They broke our trust. Now what?

For anyone who just completed Yom Kippur, our single goal (other than to manage the 25 hours while fasting) was to achieve atonement for our sins.

Standing with a bent frame before our Maker, we recounted sin after sin, hoping that He would forgive us.

But we had reason to be confident.

Jewish tradition tells us that God forgives anyone who genuinely repents.

And tonight we start anew with 0 (or at least very few) sins.

The question is, how are we supposed to approach those who have hurt us and broken our trust?

By that I don't mean whether they should be forgiven.

For the most part, the answer is an emphatic yes.

Even when they hurt us deeply, it only hurts us more to hold onto the pain in a feeble attempt to get back at them.

What I refer to is how to know when if/you can trust them again.

I can forgive you while still protecting myself from future hurt.

Determining if someone is truly sorry and trustworthy can be a complex and subjective process, but there are several key factors to consider when trying to assess their sincerity and reliability:

  1. Apology and Acknowledgment: A genuine apology is often the first step. The person should acknowledge their wrongdoing, take responsibility for their actions, and express remorse for the harm they've caused.
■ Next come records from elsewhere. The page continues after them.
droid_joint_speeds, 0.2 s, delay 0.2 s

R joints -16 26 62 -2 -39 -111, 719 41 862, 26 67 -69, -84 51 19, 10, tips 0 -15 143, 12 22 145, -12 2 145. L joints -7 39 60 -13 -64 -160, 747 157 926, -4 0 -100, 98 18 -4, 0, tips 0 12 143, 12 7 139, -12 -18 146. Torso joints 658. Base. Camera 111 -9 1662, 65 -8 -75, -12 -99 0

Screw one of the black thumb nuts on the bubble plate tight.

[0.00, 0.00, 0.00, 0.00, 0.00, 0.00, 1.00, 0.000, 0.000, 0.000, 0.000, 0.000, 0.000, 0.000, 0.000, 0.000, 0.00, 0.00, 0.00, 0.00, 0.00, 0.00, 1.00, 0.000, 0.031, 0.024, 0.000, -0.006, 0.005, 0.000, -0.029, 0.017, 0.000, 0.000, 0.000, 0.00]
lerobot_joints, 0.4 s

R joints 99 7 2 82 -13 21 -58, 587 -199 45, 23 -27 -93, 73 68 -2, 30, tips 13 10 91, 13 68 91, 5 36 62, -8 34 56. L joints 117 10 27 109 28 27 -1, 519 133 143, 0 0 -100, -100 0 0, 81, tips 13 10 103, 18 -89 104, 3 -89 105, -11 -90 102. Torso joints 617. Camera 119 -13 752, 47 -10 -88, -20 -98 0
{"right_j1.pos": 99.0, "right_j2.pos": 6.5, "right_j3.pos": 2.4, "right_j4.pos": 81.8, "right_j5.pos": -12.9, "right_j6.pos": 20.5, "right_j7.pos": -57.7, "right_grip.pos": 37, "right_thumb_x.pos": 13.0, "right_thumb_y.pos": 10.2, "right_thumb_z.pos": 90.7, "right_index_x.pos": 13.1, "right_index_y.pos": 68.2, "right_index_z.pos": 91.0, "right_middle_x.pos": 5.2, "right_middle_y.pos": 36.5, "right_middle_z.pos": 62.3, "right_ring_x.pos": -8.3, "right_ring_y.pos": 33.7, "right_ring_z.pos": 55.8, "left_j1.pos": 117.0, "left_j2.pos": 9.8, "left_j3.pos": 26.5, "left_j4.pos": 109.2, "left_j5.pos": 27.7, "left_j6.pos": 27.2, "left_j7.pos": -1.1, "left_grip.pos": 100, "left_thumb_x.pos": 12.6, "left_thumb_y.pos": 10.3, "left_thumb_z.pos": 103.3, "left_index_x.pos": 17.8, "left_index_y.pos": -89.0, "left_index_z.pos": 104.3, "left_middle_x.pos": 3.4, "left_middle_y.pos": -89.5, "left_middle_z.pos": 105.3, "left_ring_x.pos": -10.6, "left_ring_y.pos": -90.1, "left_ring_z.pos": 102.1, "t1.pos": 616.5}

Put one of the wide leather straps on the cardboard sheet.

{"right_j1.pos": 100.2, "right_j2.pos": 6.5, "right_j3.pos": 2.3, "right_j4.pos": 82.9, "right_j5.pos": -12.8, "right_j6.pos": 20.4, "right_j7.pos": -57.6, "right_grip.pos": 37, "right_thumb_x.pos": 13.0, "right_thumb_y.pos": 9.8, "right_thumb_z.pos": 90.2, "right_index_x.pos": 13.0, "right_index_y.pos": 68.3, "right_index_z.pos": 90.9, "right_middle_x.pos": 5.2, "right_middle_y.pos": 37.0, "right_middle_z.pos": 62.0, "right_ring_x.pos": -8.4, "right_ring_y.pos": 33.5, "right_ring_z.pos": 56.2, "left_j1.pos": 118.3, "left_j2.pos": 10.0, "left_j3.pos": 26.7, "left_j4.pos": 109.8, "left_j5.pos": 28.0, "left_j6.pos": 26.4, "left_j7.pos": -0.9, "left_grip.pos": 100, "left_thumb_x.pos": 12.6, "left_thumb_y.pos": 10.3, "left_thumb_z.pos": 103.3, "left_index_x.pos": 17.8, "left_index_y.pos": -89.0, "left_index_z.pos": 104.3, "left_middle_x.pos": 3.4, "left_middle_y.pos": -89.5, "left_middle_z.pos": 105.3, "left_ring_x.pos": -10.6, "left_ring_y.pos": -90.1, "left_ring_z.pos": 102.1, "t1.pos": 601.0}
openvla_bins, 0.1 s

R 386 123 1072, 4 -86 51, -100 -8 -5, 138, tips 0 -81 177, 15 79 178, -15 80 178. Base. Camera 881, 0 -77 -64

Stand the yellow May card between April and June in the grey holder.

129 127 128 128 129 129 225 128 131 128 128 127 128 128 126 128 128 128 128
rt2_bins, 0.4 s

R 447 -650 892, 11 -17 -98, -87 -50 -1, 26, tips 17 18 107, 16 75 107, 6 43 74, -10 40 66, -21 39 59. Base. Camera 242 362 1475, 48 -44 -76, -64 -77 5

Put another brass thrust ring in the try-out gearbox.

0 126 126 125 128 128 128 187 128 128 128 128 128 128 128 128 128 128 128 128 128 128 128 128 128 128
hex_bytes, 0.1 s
  2. Empathy and Understanding: A sincere apology should demonstrate empathy and understanding of how their actions have affected you or others. They should be able to articulate the impact of their behavior on your feelings.

  3. Actions Speak Louder Than Words: True remorse is often followed by actions that demonstrate a commitment to change. Look for evidence that the person is actively trying to rectify the situation or avoid repeating the same mistakes.

  4. Consistency: Trustworthy individuals consistently exhibit trustworthiness in their behavior over time. If someone has a pattern of making amends and showing integrity, it's a positive sign.

  5. Apologizing Without Expecting Forgiveness: Truly remorseful individuals understand that forgiveness is not guaranteed and do not pressure you to forgive them. They respect your feelings and boundaries.

Trust is something that is earned over time. People can make mistakes, and genuine remorse and change are possible.

However, it's also crucial to set boundaries and protect yourself if you feel that someone's actions pose a threat to your well-being.